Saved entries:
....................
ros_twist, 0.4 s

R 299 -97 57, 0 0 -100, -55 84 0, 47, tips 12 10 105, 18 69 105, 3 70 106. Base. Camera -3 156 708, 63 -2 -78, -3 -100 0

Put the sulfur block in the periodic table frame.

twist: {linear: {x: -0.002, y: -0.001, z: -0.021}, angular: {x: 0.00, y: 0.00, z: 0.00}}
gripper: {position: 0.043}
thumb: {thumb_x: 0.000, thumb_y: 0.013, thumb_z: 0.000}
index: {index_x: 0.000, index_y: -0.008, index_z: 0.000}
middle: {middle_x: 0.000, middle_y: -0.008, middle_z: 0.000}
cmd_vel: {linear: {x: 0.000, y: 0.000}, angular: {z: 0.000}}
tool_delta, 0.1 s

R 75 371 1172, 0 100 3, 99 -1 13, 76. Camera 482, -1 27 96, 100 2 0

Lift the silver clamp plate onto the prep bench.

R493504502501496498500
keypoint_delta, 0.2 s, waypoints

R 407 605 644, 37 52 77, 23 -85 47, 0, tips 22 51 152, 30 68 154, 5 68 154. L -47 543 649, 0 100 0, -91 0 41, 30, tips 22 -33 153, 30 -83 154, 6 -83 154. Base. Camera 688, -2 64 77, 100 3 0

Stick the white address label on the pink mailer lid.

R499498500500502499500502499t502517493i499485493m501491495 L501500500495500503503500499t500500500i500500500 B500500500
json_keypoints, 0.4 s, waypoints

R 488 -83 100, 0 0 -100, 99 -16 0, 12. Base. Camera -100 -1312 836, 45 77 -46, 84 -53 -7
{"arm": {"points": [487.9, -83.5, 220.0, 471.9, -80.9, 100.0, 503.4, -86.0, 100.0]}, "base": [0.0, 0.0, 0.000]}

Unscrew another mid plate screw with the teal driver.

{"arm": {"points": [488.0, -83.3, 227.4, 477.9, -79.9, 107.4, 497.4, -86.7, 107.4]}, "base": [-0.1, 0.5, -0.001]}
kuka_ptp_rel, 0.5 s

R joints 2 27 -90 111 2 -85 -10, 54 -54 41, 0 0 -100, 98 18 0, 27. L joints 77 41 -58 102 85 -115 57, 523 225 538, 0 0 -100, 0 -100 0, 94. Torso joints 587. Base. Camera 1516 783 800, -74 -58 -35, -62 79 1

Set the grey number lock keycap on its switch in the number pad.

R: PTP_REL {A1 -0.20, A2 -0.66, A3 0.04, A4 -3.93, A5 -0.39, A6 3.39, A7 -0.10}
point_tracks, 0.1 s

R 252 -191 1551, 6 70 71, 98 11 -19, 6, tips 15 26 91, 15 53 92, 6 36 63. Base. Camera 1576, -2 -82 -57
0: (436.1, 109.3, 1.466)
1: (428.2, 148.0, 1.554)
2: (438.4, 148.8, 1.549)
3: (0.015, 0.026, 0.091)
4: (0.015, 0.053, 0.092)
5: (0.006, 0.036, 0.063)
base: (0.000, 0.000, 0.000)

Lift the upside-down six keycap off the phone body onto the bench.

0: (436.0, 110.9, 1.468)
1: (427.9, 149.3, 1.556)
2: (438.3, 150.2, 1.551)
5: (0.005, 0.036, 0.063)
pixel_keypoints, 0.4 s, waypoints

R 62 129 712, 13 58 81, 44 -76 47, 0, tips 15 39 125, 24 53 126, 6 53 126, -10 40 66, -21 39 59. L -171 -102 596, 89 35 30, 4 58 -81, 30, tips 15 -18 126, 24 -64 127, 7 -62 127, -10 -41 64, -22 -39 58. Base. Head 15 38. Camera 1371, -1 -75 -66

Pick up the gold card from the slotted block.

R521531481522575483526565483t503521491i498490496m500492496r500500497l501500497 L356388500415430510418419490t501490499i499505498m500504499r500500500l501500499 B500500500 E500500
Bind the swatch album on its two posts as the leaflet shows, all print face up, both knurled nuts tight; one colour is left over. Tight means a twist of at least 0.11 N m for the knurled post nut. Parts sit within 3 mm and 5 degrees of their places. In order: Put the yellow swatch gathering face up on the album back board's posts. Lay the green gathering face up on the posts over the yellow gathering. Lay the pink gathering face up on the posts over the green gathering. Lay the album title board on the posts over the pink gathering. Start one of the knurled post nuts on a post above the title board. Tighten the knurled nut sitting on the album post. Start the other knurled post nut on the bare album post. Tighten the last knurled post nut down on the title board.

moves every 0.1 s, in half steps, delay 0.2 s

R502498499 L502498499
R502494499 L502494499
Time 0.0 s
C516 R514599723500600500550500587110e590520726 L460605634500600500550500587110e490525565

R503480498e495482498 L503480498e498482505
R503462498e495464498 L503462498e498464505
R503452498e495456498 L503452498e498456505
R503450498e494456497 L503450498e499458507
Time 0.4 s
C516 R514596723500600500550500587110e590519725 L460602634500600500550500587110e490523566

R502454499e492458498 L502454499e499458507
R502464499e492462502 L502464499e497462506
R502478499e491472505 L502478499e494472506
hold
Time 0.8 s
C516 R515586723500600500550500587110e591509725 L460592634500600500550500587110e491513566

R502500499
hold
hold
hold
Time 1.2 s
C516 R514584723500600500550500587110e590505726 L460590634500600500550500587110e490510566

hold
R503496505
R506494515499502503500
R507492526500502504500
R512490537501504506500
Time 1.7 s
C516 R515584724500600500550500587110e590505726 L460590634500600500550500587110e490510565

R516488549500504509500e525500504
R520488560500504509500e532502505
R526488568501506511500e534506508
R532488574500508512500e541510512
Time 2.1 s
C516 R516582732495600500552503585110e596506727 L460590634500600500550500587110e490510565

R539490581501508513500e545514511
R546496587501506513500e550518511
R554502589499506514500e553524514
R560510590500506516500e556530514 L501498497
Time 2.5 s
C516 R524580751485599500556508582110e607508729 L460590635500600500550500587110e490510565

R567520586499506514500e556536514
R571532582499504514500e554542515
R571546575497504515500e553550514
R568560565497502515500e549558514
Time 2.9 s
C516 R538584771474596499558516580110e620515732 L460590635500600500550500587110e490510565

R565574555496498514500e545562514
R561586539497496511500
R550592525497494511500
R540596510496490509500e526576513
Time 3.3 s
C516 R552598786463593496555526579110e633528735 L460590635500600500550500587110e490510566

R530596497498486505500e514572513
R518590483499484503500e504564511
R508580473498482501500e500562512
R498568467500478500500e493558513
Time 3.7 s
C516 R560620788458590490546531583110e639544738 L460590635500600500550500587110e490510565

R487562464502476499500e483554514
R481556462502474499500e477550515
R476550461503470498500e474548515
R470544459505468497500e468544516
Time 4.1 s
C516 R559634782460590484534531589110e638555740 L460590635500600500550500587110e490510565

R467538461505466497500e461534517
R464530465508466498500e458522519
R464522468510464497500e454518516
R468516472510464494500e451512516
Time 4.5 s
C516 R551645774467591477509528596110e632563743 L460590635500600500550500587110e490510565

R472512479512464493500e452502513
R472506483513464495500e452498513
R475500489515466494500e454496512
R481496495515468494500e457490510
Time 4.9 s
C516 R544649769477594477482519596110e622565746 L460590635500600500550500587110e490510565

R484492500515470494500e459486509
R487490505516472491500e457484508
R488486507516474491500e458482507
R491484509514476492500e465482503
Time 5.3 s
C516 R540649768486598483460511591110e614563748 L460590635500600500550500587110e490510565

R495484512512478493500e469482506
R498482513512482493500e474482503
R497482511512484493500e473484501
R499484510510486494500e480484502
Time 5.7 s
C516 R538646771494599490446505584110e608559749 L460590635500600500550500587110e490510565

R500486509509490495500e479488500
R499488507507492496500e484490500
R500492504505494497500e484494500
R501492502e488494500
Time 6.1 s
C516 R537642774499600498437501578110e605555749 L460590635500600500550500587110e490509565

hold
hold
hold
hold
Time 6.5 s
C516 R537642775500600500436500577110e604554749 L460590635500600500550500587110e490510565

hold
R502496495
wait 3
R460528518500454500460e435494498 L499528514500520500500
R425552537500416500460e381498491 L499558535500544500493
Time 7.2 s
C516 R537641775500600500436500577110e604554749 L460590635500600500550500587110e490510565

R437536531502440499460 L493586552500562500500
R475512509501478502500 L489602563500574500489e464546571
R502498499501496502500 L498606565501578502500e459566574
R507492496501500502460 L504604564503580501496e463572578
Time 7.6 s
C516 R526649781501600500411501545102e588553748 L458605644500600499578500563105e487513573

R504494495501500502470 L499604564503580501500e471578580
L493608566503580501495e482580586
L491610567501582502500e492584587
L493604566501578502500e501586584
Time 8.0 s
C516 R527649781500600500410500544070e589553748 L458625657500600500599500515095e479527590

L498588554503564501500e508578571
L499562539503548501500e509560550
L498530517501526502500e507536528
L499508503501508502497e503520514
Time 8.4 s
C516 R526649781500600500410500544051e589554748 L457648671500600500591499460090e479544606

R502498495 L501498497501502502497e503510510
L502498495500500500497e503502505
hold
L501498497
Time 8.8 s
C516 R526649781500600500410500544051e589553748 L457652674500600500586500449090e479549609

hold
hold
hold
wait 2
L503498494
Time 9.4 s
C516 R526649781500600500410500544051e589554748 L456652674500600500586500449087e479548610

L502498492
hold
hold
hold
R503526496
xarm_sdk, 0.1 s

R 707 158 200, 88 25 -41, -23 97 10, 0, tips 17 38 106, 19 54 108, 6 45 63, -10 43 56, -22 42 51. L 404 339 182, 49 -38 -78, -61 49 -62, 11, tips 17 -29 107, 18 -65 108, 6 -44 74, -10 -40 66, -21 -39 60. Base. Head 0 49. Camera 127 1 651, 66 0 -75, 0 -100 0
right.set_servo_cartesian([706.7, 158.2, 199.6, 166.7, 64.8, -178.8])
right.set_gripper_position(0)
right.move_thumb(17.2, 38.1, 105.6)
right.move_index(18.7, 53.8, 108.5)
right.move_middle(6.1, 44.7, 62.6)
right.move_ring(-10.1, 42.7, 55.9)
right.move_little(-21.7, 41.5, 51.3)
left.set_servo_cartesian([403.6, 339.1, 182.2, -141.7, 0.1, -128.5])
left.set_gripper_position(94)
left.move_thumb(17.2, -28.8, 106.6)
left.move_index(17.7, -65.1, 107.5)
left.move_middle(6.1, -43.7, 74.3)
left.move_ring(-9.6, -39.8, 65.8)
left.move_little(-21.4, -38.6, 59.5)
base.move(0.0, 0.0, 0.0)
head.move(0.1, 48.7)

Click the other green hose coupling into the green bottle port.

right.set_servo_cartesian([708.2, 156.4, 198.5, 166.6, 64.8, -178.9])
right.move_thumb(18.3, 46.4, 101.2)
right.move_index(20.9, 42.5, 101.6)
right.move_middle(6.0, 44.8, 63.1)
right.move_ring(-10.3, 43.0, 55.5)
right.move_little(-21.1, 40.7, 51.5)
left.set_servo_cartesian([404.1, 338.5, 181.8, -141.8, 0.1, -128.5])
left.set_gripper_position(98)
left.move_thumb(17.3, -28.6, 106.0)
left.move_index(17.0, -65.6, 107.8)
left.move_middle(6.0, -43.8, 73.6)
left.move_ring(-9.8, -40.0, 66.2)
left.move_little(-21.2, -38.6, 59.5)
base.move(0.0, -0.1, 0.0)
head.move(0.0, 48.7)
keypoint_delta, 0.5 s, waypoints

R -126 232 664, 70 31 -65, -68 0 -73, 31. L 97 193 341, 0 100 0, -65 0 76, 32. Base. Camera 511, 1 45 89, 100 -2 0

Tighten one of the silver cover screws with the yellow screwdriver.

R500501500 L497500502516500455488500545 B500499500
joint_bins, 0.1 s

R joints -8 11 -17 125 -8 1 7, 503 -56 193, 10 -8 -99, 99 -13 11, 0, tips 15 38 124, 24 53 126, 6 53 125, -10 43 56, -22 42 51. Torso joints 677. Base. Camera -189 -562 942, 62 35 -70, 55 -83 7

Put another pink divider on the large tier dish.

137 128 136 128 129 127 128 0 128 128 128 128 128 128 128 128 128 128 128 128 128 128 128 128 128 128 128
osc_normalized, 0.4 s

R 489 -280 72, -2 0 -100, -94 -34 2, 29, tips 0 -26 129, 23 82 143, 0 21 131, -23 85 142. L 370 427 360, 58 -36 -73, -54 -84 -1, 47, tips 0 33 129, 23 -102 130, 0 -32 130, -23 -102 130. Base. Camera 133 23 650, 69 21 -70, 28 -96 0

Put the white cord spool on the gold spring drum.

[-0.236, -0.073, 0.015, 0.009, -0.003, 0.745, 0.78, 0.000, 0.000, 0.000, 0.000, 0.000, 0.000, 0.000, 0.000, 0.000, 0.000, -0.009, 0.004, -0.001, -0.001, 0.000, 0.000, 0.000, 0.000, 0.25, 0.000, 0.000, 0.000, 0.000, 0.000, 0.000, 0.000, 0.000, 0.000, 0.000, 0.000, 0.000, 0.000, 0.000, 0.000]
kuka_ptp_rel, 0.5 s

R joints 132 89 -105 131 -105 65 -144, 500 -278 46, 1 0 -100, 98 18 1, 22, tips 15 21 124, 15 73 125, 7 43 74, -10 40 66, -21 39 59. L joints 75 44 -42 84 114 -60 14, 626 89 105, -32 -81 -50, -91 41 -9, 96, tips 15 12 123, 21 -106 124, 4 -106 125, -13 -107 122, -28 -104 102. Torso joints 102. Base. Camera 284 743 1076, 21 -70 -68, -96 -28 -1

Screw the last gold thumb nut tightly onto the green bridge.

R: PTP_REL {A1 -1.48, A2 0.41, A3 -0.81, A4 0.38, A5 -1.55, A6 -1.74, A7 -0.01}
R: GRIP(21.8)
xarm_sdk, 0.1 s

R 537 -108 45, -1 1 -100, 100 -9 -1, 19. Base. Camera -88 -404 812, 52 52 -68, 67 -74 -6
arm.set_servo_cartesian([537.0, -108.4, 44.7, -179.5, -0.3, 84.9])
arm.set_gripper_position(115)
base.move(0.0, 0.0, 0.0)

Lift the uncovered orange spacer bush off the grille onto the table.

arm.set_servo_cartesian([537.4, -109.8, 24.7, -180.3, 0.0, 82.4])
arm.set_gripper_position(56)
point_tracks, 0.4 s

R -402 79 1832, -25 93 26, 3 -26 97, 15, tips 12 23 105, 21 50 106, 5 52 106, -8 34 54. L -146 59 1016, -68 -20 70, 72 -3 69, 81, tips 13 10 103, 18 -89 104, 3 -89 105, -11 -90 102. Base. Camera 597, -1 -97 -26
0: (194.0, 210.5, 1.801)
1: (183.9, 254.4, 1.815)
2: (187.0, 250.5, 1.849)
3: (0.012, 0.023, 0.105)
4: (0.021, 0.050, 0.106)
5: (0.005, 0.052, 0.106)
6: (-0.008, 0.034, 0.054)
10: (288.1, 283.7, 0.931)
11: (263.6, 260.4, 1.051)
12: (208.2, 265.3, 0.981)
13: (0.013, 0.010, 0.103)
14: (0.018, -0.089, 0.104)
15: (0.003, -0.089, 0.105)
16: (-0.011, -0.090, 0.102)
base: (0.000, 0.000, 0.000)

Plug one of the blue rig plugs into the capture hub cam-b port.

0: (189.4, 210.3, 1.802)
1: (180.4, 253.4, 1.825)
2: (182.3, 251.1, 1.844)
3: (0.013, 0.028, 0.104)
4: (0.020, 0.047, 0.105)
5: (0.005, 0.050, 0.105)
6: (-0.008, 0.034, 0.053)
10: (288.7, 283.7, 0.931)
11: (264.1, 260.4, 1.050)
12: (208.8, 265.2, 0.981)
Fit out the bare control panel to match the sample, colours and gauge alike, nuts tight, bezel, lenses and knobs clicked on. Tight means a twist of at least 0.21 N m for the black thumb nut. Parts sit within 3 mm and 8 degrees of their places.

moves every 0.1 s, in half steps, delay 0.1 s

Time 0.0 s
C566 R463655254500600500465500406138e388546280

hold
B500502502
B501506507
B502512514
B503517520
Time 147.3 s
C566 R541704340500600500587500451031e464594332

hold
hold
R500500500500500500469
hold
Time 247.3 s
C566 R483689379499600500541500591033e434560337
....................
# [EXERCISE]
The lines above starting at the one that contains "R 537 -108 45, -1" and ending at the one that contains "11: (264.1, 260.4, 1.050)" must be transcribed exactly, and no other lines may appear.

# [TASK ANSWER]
R 537 -108 45, -1 1 -100, 100 -9 -1, 19. Base. Camera -88 -404 812, 52 52 -68, 67 -74 -6
arm.set_servo_cartesian([537.0, -108.4, 44.7, -179.5, -0.3, 84.9])
arm.set_gripper_position(115)
base.move(0.0, 0.0, 0.0)

Lift the uncovered orange spacer bush off the grille onto the table.

arm.set_servo_cartesian([537.4, -109.8, 24.7, -180.3, 0.0, 82.4])
arm.set_gripper_position(56)
point_tracks, 0.4 s

R -402 79 1832, -25 93 26, 3 -26 97, 15, tips 12 23 105, 21 50 106, 5 52 106, -8 34 54. L -146 59 1016, -68 -20 70, 72 -3 69, 81, tips 13 10 103, 18 -89 104, 3 -89 105, -11 -90 102. Base. Camera 597, -1 -97 -26
0: (194.0, 210.5, 1.801)
1: (183.9, 254.4, 1.815)
2: (187.0, 250.5, 1.849)
3: (0.012, 0.023, 0.105)
4: (0.021, 0.050, 0.106)
5: (0.005, 0.052, 0.106)
6: (-0.008, 0.034, 0.054)
10: (288.1, 283.7, 0.931)
11: (263.6, 260.4, 1.051)
12: (208.2, 265.3, 0.981)
13: (0.013, 0.010, 0.103)
14: (0.018, -0.089, 0.104)
15: (0.003, -0.089, 0.105)
16: (-0.011, -0.090, 0.102)
base: (0.000, 0.000, 0.000)

Plug one of the blue rig plugs into the capture hub cam-b port.

0: (189.4, 210.3, 1.802)
1: (180.4, 253.4, 1.825)
2: (182.3, 251.1, 1.844)
3: (0.013, 0.028, 0.104)
4: (0.020, 0.047, 0.105)
5: (0.005, 0.050, 0.105)
6: (-0.008, 0.034, 0.053)
10: (288.7, 283.7, 0.931)
11: (264.1, 260.4, 1.050)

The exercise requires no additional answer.